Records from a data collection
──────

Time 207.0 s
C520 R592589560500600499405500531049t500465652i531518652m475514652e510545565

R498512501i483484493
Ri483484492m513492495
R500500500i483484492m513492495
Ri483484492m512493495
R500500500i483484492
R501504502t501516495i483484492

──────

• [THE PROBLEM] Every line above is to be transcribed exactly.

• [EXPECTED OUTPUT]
Time 207.0 s
C520 R592589560500600499405500531049t500465652i531518652m475514652e510545565

R498512501i483484493
Ri483484492m513492495
R500500500i483484492m513492495
Ri483484492m512493495
R500500500i483484492
R501504502t501516495i483484492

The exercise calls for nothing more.